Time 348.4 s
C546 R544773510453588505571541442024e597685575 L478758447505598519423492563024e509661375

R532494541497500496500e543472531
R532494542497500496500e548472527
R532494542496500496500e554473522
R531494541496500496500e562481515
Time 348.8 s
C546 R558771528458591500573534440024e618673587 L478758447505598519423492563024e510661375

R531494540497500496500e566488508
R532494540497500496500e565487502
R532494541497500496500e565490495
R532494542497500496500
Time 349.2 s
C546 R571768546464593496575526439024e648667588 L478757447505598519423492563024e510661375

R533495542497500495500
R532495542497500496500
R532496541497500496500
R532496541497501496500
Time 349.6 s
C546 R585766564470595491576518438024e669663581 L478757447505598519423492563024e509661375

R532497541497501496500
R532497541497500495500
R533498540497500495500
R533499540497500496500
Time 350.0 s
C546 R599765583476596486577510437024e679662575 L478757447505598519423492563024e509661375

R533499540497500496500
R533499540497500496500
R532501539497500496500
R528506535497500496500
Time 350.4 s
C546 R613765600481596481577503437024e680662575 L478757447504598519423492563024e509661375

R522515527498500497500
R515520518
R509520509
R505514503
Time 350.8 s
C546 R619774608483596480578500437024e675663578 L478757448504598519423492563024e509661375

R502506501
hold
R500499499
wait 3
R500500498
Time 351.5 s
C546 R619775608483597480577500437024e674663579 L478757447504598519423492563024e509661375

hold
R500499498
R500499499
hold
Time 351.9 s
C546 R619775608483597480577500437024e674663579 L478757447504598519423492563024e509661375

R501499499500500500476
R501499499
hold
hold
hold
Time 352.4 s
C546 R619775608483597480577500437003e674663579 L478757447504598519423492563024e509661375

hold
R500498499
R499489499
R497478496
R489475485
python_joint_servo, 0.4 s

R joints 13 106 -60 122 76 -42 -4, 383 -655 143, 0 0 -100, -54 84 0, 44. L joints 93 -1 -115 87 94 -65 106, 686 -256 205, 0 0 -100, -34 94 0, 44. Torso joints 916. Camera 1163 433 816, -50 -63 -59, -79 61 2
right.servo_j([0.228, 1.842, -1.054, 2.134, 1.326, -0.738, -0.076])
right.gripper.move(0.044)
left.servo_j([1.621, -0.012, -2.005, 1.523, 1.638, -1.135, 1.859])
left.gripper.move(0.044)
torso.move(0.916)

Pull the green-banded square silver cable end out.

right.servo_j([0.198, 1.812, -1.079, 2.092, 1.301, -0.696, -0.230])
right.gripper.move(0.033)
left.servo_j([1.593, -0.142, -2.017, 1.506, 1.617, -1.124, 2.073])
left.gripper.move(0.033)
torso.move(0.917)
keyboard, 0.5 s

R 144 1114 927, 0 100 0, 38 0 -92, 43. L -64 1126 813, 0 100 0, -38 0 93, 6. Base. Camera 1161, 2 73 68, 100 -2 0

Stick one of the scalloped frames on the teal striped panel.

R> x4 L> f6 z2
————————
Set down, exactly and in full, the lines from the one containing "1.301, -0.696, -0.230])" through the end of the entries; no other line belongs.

right.servo_j([0.198, 1.812, -1.079, 2.092, 1.301, -0.696, -0.230])
right.gripper.move(0.033)
left.servo_j([1.593, -0.142, -2.017, 1.506, 1.617, -1.124, 2.073])
left.gripper.move(0.033)
torso.move(0.917)
keyboard, 0.5 s

R 144 1114 927, 0 100 0, 38 0 -92, 43. L -64 1126 813, 0 100 0, -38 0 93, 6. Base. Camera 1161, 2 73 68, 100 -2 0

Stick one of the scalloped frames on the teal striped panel.

R> x4 L> f6 z2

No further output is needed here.